By default it creates the deployment in a pending state so you can start it from the dashboard when you’re ready. If you want it to kick off immediately, set auto-start: true. You can also pass a plan if you want to use a specific rollout plan instead of the Worker’s default.

The action gives you back a release-id, release-url, and status as outputs so you can use them in later steps. There’s a wait option too if you want the action to block until the rollout finishes, but honestly just use the notification channels instead — no point keeping a runner alive for potentially hours.

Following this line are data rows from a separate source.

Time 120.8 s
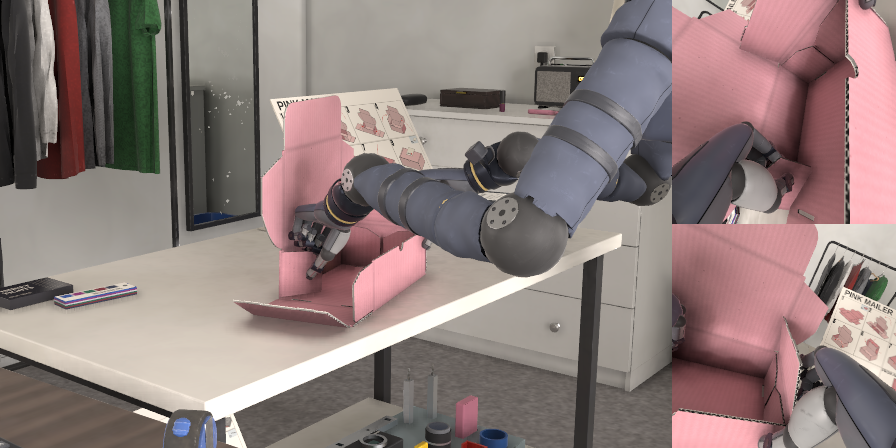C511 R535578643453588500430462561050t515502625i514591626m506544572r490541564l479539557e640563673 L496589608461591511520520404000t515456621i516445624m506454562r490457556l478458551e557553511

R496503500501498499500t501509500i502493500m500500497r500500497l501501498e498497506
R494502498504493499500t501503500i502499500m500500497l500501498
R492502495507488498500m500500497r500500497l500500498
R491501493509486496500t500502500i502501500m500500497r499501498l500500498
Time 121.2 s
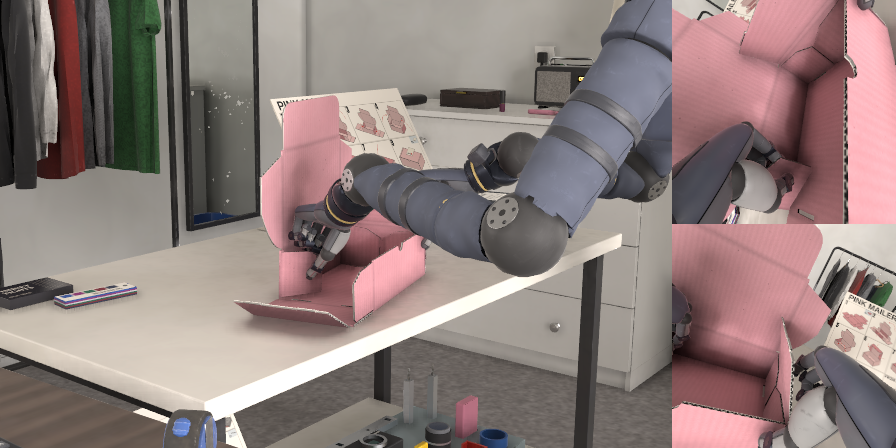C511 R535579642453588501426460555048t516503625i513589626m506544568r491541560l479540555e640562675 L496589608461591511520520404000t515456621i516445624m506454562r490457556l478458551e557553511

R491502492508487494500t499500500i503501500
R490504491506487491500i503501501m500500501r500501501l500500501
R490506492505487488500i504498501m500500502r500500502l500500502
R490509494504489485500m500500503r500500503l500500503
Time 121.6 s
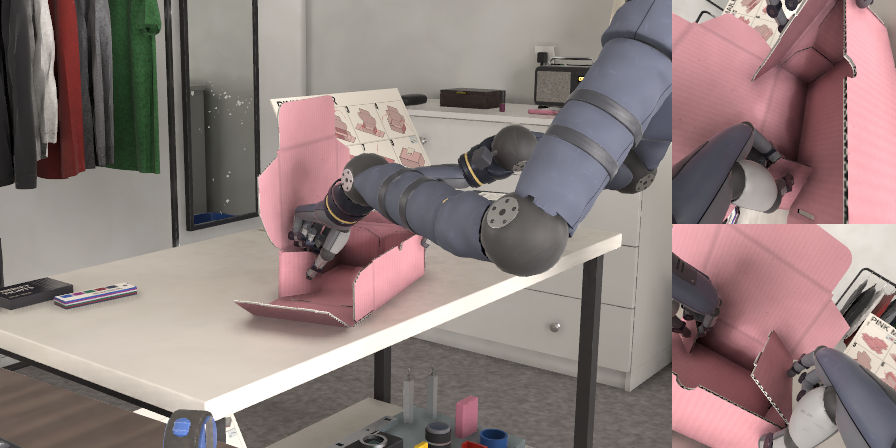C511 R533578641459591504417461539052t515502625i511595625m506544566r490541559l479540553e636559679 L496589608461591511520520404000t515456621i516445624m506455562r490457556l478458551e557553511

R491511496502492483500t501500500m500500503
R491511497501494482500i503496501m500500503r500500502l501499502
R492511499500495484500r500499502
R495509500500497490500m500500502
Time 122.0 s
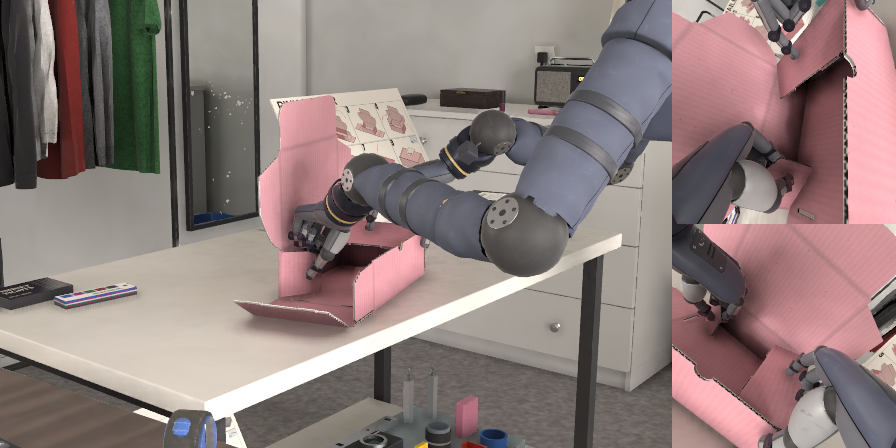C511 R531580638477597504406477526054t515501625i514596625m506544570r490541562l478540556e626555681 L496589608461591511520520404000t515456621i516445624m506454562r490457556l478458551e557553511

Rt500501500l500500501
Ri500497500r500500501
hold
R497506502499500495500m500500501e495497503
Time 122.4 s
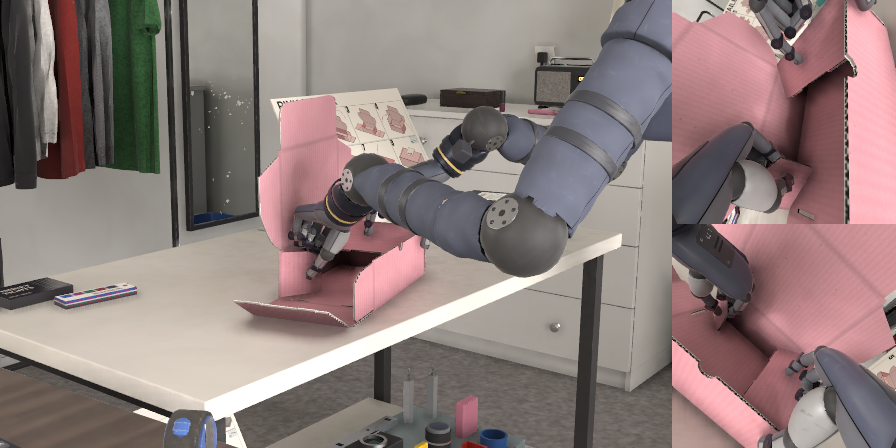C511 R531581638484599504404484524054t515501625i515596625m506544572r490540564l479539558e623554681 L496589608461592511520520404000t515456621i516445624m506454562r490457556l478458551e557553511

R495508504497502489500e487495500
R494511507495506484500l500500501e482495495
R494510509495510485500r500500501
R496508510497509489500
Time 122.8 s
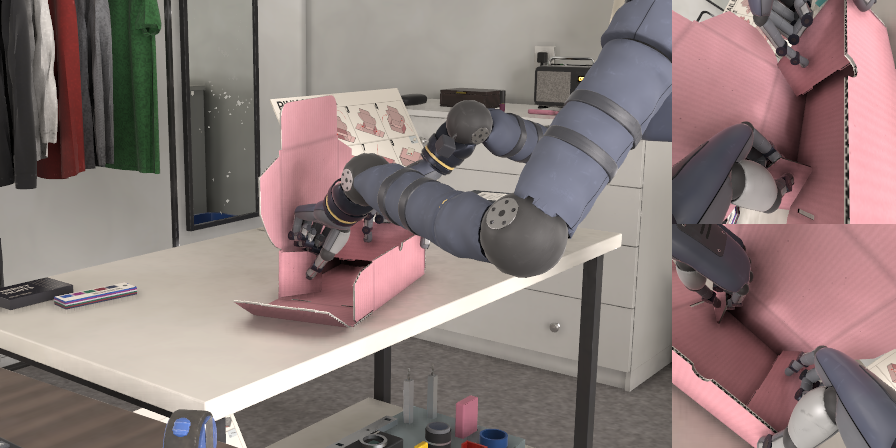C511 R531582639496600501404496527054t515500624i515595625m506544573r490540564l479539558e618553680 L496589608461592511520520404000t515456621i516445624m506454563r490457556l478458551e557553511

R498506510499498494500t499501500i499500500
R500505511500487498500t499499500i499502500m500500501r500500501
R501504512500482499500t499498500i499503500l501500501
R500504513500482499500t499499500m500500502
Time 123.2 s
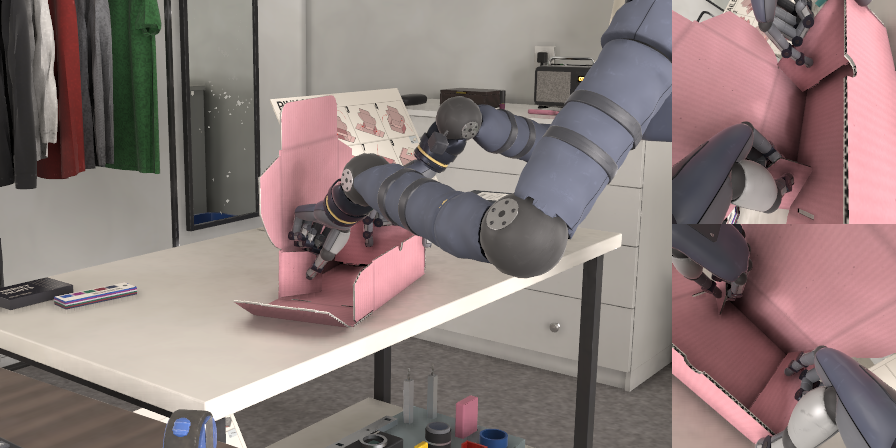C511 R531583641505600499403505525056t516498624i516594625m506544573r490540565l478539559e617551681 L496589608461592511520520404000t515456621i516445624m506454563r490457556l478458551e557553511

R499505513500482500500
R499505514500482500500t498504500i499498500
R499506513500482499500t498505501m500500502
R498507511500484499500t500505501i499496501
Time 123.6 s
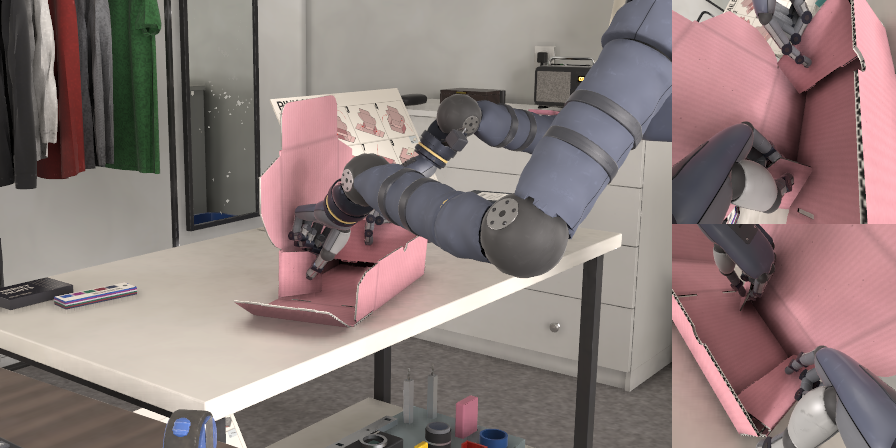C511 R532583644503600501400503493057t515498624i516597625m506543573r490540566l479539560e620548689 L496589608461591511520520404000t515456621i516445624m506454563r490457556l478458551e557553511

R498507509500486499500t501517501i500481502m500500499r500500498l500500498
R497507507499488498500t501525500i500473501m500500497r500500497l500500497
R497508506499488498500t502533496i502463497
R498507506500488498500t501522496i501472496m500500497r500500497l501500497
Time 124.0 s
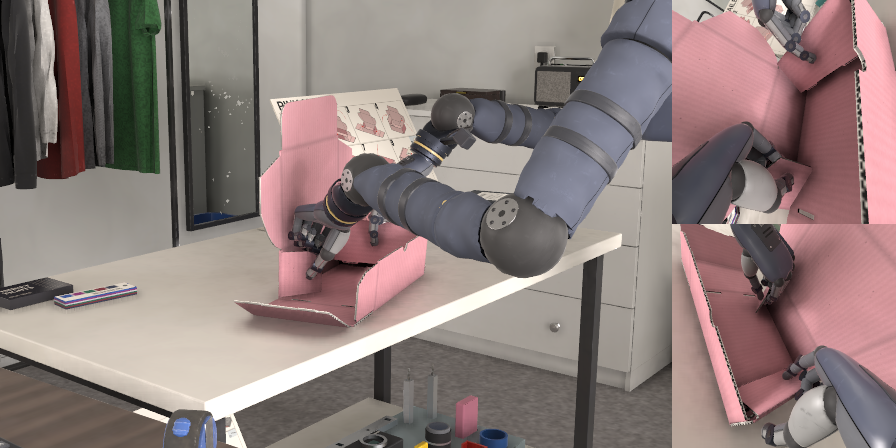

For auth, you’ll want a team API token (the crt_* ones) stored as a GitHub secret. You can create those in the CanaryRoll dashboard under Team Settings.

Dogfooding

I’ve been dogfooding this over the last couple of days and it’s been really useful. Not just for finding bugs but for improving the experience of the whole flow and UI. A lot of changes came from me using it and going “ugh, I wish this did xyz.” That feedback loop of actually using the thing you’re building is always worth it.

Things to know

A couple of notes if you’re getting started with gradual deployments:

  • Secrets — if you’re using wrangler secret put or the Wrangler GitHub Action to manage secrets, you’ll want to switch to npx wrangler versions secret put instead. This creates a new version with the updated secret without deploying it. Your next version upload will inherit those secrets and can be rolled out gradually as normal — updating your code and secrets together.
  • Durable Objects — if your Worker uses Durable Objects, gradual deployments work a bit differently. Make sure to read Gradual Deployments for Durable Objects to understand how traffic splitting works with DOs.

If you’re deploying Workers to production and aren’t using gradual deployments, you probably should be. And if the reason you’re not is because it’s too much work to set up, CanaryRoll is exactly what you need. Go check it out.

Not super ready to open source this project yet but I expect I will in the future.